Высокие деревья, покрытые красными листьями, желтыми цветами и гроздьями черных ягод, нависали над водой. Местами речка была широкой и мелкой, но кое-где она образовывала глубокие маленькие водоемы, пенящиеся у краев и усеянные дрожащими пузырьками. Эти-то водоемы и были излюбленным местом белых уток, которые плавали и кормились вдоль поросших водорослями берегов.
Выпятив свои ослепительно белые грудки, они плавали все взад и вперед, а под ними плавали вниз головой другие утки с такими же ослепительно белыми грудками и желтыми клювами.
– Вот она, наша ирландская флотилия, – сказал Пэт. – Посмотрите только на старого адмирала: шея у него зеленая, а на хвосте – флагшток.
Вытащив из кармана горсть зерна, Пэт двинулся к птичнику. Он шел неторопливо, надвинув на глаза соломенную шляпу с продавленной тульей.
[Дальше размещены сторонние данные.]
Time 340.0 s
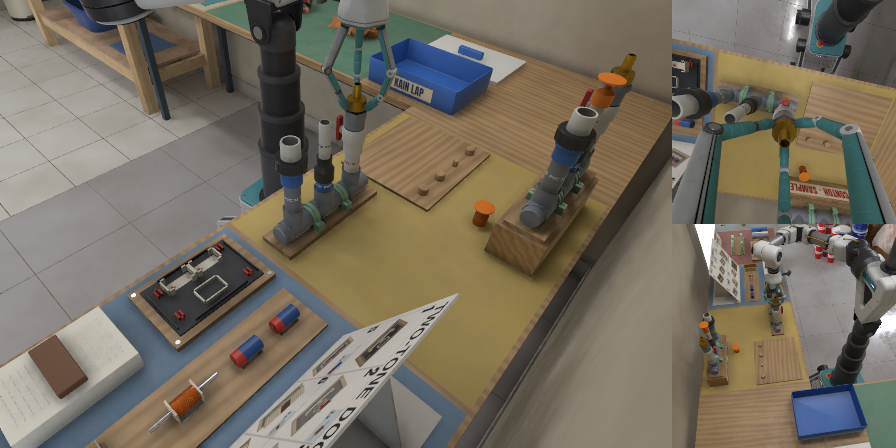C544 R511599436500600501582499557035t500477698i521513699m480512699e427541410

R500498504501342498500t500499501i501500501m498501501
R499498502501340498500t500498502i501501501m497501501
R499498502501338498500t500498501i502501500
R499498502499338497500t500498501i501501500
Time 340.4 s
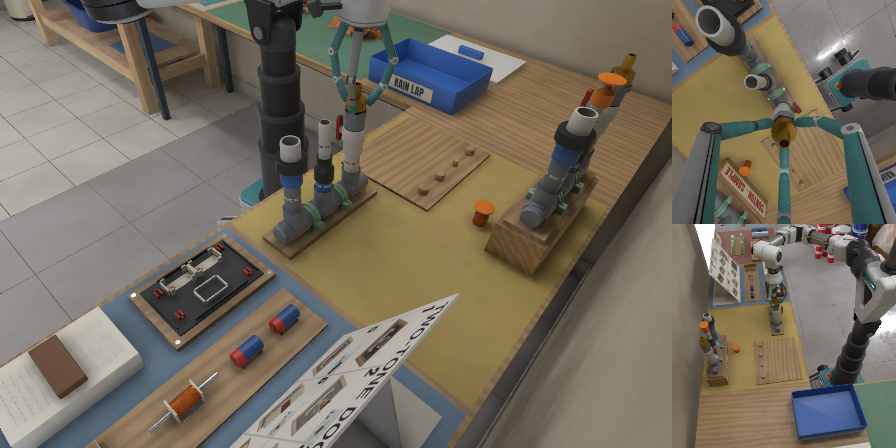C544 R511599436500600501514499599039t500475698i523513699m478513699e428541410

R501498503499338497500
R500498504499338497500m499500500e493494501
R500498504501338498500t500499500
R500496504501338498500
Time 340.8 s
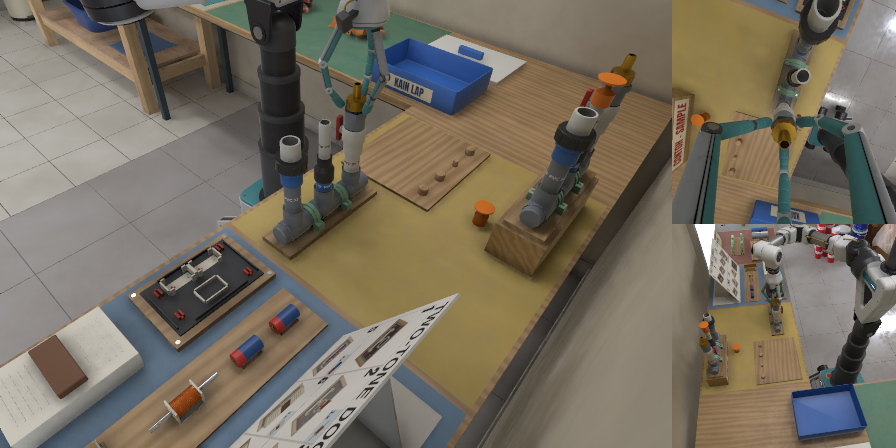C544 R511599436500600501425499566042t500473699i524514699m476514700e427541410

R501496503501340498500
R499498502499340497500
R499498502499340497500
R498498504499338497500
– Уть! Уть-уть-уть-уть-уть, – звал Пэт.
– Кря! Кря-кря-кря-кря, – отвечали утки, подплывая к берегу. Хлопая крыльями и карабкаясь вверх, они потянулись за ним длинной, покачивающейся из стороны в сторону вереницей. Он манил их, делая вид, что бросает зерно, потряхивая им в руке, и звал до тех пор, пока они не окружили его белым кольцом.
Заслышав издали громкое кряканье, другие птицы тоже сбежались со всех сторон; вытянув шеи, распустив крылья, по-птичьему смешно ставя внутрь лапы, они мчались по лужайке, бранясь на ходу.
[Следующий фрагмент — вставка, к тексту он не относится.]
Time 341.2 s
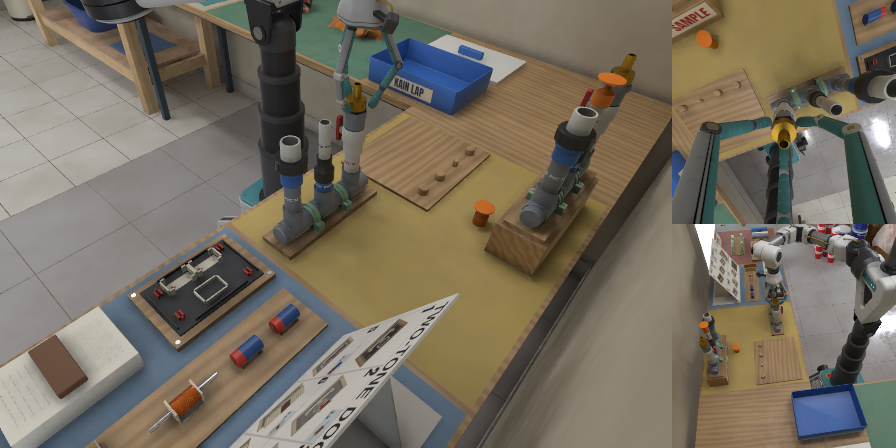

Тогда Пэт рассыпал зерно, и жадные утки стали хватать его. Быстро наклонившись, Пэт схватил двух уток, зажал их под мышками и широкими шагами пошел к детям. При виде дергающихся из стороны в сторону голов и круглых глаз дети испугались – все, кроме Пипа.
– Ну, ну, глупыши, – закричал он, – они же не могут укусить! Зубов-то у них нет. У них есть только вот эти две дырочки в клюве, чтобы дышать.
– Хочешь подержать утку, пока я кончу с другой? – спросил Пэт.
Пип выпустил Снукера.
– Я? Я? Давайте ее сюда. Пусть барахтается сколько хочет. Я не боюсь.
Он даже застонал от удовольствия, когда Пэт положил ему на ладони мягкий белый комок.
У дверей птичника стояла старая деревянная колода. Схватив утку за ноги, Пэт бросил ее плашмя на колоду, и почти в то же мгновение топорик опустился и голова утки отлетела в сторону. Кровь струей хлынула на белые перья и на руки Пэта.
Когда дети увидели кровь, они перестали бояться. Они столпились около Пэта и завизжали. Даже Изабел прыгала и кричала: «Кровь! Кровь!» Пип совсем забыл о своей утке. Он просто швырнул ее в сторону и с криками «Я видел! Видел!» стал носиться вокруг деревянной колоды.
Регз, белый как бумага, подбежал к утиной головке, вытянул палец, словно хотел потрогать ее, отпрянул назад и затем снова вытянул палец. Он весь дрожал.
Даже Лотти, испуганная маленькая Лотти, начала смеяться и, указывая на утку, кричала: «Смотри, Кези! Смотри!»
– Глядите! Глядите на утку! – заорал Пэт. Он положил безголовое туловище на землю, и оно начало двигаться; из того места, где раньше была голова, длинной струей текла кровь. Утка беззвучно пятилась к крутому берегу ручья. Это было чудо из чудес.
– Видите? Видите? – пронзительно вопил Пип. Он бежал вместе с девочками, дергая их за передники.
– Она совсем как паровоз. Смешной маленький паровозик! – взвизгнула Изабел.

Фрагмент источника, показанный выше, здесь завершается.